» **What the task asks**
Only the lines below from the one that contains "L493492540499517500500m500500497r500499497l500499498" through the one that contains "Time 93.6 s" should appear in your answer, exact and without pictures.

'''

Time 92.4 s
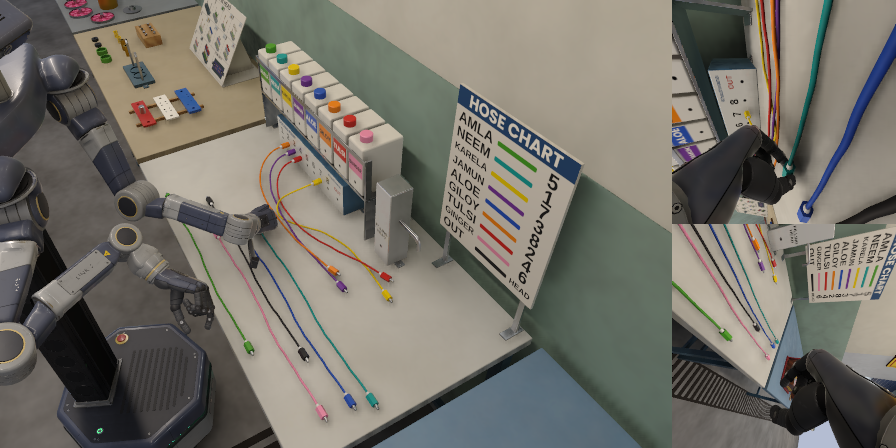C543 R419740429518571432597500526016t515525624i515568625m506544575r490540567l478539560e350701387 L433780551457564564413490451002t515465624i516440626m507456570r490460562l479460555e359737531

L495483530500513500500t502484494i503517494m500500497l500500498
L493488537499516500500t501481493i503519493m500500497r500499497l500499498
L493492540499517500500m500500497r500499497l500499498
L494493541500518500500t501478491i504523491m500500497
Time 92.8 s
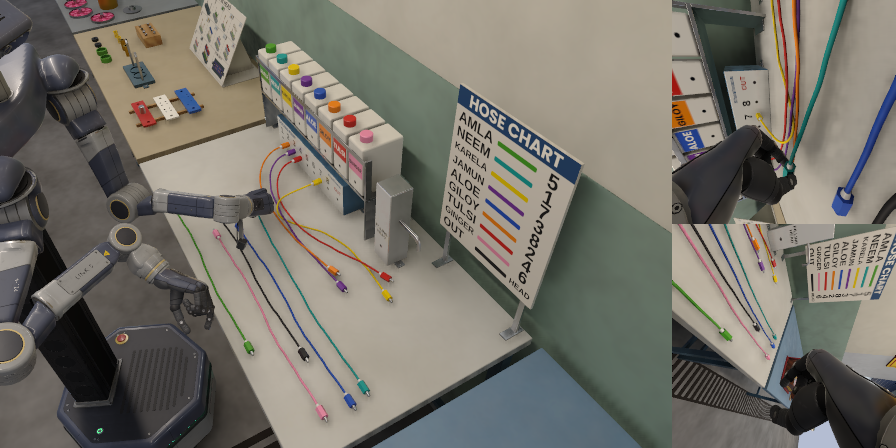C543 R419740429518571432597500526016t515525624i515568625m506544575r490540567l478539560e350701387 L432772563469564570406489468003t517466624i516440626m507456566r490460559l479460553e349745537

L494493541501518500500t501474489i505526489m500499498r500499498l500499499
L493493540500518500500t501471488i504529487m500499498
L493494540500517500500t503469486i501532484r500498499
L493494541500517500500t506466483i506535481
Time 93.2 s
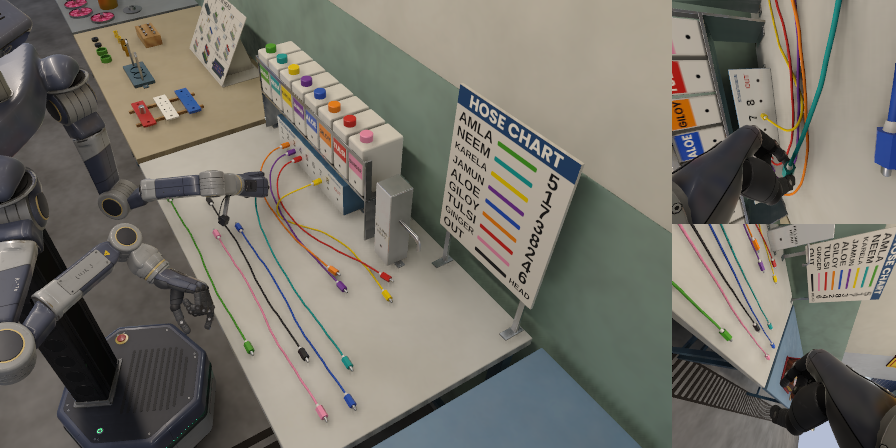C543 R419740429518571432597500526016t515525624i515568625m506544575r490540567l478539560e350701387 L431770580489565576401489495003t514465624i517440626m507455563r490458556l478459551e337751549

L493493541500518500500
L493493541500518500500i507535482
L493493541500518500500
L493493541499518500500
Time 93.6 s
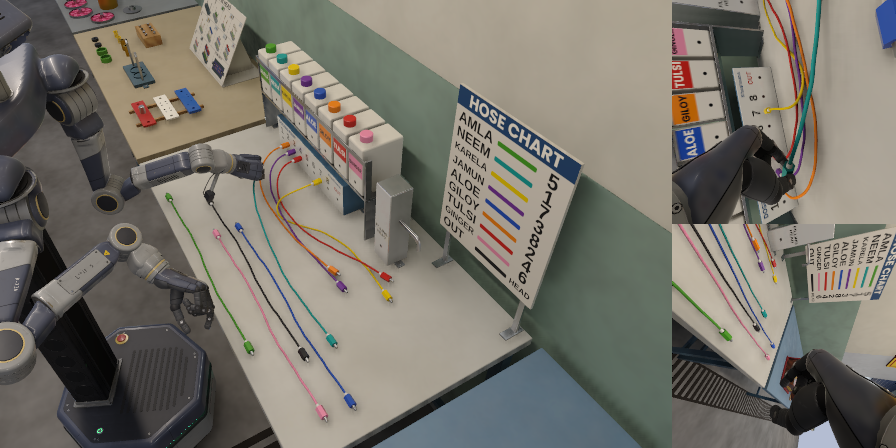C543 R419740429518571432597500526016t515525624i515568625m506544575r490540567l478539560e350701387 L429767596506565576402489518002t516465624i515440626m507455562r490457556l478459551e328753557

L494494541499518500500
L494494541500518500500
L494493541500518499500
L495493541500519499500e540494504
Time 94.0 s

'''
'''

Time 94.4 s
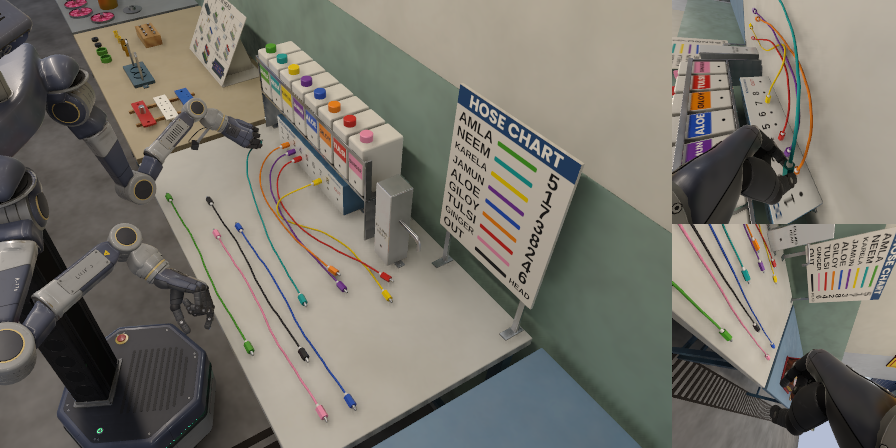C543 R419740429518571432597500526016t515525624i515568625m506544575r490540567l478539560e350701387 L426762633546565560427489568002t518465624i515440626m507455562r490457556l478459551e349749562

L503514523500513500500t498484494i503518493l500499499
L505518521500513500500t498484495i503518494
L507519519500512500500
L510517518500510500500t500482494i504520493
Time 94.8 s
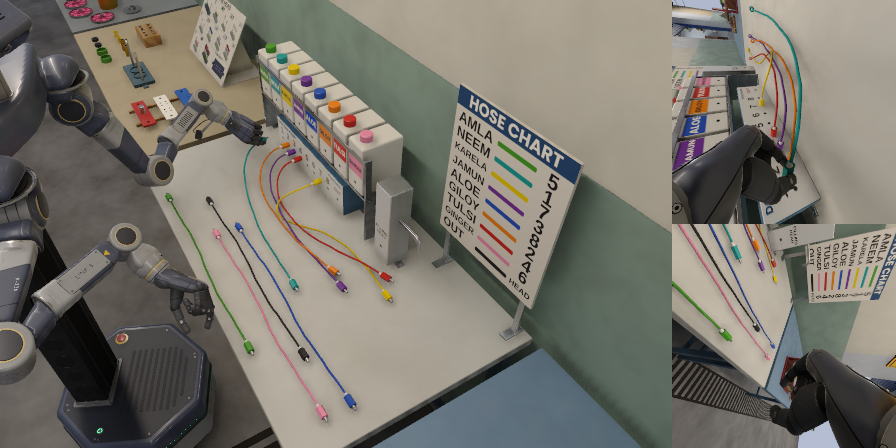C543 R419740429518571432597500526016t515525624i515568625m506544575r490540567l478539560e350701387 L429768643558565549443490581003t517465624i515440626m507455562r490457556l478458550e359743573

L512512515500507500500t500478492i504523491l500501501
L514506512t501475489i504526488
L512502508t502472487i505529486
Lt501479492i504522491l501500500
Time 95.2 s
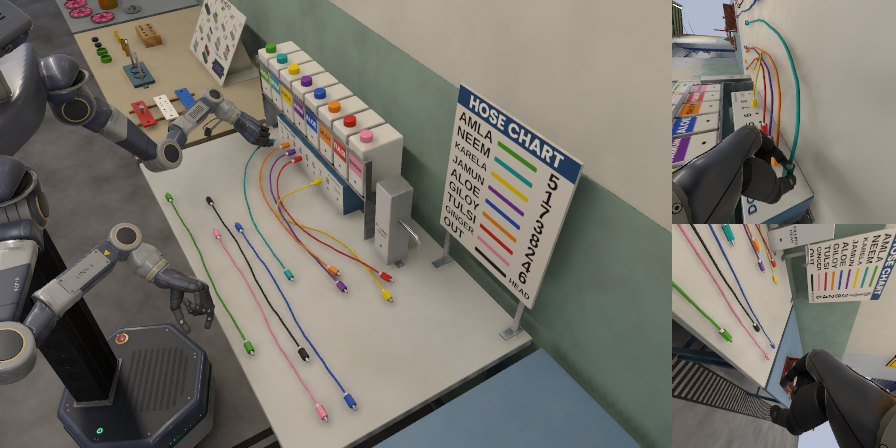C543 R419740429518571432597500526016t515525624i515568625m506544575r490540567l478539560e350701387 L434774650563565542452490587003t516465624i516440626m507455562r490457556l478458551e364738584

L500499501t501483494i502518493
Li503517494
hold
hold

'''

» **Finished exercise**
L493492540499517500500m500500497r500499497l500499498
L494493541500518500500t501478491i504523491m500500497
Time 92.8 s
C543 R419740429518571432597500526016t515525624i515568625m506544575r490540567l478539560e350701387 L432772563469564570406489468003t517466624i516440626m507456566r490460559l479460553e349745537

L494493541501518500500t501474489i505526489m500499498r500499498l500499499
L493493540500518500500t501471488i504529487m500499498
L493494540500517500500t503469486i501532484r500498499
L493494541500517500500t506466483i506535481
Time 93.2 s
C543 R419740429518571432597500526016t515525624i515568625m506544575r490540567l478539560e350701387 L431770580489565576401489495003t514465624i517440626m507455563r490458556l478459551e337751549

L493493541500518500500
L493493541500518500500i507535482
L493493541500518500500
L493493541499518500500
Time 93.6 s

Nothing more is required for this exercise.